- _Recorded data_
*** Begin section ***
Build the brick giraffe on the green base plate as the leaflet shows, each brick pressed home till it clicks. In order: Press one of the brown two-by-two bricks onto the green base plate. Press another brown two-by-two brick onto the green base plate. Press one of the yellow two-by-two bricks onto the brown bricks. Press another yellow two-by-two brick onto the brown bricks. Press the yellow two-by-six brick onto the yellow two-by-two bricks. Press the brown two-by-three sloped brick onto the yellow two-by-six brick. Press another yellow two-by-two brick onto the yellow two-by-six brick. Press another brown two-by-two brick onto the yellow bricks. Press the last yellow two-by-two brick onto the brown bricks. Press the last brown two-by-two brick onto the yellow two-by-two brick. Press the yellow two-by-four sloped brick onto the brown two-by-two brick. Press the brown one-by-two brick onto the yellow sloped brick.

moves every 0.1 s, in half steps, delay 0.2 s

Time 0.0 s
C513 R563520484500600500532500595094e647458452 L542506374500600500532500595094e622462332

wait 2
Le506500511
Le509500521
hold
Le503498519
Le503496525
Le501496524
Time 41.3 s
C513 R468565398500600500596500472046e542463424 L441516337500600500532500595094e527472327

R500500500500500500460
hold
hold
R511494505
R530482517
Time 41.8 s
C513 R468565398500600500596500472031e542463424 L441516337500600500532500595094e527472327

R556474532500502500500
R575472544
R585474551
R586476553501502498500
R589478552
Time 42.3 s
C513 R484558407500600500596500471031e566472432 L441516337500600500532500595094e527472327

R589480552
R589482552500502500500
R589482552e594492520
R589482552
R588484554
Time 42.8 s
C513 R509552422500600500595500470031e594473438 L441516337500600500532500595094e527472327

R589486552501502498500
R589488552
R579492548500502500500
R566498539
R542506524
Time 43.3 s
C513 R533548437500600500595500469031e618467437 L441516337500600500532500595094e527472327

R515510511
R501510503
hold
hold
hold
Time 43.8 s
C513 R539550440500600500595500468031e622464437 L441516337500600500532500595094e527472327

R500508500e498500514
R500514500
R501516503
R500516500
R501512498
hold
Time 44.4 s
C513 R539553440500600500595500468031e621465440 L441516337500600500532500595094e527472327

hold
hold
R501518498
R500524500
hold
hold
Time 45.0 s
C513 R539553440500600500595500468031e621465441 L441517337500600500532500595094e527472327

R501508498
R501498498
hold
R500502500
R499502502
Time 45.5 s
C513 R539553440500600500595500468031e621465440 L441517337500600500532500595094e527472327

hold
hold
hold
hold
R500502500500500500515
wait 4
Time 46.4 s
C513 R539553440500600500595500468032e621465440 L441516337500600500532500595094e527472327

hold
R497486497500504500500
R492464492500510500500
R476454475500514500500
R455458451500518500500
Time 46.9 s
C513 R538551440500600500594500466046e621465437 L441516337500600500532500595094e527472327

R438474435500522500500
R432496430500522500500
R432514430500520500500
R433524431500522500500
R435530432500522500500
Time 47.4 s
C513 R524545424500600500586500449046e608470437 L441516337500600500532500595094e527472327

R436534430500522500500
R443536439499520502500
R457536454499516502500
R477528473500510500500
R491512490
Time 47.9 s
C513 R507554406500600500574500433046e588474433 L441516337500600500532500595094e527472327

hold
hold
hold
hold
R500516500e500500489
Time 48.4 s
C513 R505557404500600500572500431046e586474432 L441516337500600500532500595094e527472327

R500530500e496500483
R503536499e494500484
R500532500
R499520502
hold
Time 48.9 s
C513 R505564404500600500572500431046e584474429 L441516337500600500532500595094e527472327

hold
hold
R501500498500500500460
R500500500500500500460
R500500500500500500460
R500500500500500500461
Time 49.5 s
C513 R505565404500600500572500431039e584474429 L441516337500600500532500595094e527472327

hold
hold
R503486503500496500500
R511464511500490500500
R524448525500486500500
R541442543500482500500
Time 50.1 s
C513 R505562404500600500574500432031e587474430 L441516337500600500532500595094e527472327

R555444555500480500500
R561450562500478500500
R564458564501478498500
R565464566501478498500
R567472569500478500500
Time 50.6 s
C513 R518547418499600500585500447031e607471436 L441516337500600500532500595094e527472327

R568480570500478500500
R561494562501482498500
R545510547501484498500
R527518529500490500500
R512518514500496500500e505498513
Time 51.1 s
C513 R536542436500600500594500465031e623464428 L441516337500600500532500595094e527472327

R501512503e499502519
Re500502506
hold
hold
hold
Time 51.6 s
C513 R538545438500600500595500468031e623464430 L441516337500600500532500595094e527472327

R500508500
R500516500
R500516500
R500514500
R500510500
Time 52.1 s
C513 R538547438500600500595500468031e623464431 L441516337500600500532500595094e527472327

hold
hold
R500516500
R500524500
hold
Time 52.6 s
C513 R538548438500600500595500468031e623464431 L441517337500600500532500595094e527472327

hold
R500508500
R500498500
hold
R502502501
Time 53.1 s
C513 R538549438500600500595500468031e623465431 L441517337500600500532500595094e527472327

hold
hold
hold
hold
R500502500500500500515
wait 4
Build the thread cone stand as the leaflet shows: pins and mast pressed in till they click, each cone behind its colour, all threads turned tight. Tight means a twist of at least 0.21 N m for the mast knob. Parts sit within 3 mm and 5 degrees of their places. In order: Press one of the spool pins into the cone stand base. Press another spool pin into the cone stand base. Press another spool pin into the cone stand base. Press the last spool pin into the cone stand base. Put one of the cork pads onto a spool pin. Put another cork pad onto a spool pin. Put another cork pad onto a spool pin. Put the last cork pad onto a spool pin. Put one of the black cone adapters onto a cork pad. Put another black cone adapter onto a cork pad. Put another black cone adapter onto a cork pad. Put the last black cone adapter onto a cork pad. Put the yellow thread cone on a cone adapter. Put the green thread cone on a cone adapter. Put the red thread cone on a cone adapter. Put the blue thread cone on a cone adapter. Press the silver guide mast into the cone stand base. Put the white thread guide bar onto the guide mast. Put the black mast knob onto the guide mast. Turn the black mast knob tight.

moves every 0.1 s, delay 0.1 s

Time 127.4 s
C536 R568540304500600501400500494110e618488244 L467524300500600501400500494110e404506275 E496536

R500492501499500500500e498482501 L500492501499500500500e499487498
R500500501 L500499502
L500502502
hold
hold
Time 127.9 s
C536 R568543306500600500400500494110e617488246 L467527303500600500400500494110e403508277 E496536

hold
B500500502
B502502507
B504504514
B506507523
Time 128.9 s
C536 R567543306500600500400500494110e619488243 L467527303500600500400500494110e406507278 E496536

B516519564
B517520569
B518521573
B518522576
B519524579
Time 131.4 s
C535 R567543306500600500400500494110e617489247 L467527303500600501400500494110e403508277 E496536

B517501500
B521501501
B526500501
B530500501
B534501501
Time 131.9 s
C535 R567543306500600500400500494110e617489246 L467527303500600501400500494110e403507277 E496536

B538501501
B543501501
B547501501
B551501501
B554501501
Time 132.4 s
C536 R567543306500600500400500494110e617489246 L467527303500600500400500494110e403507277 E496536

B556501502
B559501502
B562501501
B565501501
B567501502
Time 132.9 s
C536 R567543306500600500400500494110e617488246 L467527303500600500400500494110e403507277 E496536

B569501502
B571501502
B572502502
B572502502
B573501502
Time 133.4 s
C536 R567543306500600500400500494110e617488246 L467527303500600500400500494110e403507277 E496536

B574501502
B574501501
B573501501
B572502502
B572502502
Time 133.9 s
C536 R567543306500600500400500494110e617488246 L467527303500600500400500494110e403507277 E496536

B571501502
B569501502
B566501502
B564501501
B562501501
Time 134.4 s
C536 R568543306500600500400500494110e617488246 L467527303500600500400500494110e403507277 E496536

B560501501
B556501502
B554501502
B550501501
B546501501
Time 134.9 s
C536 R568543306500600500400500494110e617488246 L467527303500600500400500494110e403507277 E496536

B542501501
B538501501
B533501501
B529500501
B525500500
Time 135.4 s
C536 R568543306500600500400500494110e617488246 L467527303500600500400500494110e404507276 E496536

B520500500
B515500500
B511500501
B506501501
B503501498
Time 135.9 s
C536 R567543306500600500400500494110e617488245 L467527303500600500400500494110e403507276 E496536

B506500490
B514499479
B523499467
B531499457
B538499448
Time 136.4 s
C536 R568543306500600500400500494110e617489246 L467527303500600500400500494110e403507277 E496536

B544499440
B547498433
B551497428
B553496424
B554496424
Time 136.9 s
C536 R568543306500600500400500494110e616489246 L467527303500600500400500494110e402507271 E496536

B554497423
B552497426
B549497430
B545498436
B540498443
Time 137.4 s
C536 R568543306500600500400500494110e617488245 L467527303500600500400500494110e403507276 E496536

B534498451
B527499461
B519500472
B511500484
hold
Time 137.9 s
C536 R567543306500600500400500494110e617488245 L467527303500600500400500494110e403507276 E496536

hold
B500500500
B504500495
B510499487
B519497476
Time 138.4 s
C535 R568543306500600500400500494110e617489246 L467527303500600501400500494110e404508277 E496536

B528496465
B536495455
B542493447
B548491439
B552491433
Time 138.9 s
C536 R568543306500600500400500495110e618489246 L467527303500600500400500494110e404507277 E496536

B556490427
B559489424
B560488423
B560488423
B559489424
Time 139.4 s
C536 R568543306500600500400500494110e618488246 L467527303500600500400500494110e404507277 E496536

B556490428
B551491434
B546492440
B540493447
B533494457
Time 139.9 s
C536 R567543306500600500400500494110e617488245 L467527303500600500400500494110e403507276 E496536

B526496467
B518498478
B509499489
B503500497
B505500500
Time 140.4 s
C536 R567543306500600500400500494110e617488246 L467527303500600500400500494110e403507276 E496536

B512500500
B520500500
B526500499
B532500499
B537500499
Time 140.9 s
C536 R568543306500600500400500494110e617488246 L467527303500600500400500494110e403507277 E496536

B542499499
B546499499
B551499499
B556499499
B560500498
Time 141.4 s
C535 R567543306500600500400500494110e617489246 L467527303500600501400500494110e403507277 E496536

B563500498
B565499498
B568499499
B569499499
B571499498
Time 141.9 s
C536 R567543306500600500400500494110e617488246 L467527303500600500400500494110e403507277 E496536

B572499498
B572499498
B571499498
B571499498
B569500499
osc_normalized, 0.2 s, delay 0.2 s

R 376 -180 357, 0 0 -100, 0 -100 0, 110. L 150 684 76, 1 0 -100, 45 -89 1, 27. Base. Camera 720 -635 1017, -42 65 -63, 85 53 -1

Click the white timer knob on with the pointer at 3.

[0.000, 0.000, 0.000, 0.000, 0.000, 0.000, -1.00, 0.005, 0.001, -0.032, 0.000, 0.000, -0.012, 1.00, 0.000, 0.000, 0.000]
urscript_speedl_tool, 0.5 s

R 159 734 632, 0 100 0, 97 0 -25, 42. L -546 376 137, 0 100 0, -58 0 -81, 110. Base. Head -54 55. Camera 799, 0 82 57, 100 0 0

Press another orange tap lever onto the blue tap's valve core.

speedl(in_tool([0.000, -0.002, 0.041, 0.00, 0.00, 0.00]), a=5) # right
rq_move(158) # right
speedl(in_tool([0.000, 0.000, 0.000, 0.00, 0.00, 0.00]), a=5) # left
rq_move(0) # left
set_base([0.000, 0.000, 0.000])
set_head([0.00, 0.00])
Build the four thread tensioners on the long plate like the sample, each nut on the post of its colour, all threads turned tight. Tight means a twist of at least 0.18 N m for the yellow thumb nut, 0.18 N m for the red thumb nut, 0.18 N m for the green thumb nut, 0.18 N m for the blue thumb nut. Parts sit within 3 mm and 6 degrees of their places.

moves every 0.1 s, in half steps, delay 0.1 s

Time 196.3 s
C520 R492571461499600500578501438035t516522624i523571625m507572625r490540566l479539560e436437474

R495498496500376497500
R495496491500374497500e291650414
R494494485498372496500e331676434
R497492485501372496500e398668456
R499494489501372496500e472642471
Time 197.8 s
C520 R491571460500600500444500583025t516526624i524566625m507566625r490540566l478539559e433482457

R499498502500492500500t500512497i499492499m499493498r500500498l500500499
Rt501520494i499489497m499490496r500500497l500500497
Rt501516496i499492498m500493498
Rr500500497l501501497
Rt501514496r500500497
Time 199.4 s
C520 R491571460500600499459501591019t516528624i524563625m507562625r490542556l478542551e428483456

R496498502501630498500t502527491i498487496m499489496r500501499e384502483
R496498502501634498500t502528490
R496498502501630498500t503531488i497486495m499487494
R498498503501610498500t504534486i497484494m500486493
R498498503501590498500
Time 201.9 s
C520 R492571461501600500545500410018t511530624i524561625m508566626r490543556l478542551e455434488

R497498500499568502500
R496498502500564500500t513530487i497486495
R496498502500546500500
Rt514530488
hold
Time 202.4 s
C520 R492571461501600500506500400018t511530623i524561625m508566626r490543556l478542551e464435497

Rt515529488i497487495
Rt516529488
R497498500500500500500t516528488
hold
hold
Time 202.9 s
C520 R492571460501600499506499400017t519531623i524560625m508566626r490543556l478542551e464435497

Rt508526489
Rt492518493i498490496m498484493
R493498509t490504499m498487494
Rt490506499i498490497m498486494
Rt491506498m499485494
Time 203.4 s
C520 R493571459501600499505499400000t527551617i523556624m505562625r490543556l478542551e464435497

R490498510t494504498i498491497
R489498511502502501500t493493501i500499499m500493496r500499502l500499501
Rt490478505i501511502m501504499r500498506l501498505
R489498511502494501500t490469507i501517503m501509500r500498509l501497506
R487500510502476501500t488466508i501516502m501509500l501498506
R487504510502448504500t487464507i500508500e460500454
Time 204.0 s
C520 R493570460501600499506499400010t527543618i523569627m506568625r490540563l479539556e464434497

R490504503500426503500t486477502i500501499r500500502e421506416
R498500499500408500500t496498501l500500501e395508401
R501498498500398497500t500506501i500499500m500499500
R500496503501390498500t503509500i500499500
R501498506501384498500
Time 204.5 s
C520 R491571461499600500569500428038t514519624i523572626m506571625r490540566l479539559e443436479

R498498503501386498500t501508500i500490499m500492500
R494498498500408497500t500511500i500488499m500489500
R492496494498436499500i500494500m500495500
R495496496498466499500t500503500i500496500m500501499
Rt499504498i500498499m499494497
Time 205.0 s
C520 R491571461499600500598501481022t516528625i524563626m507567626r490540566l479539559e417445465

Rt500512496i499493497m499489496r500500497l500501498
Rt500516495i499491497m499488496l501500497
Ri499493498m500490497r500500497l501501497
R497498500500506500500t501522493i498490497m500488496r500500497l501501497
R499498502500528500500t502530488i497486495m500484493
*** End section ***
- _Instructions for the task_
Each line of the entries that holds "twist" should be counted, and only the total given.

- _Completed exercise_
2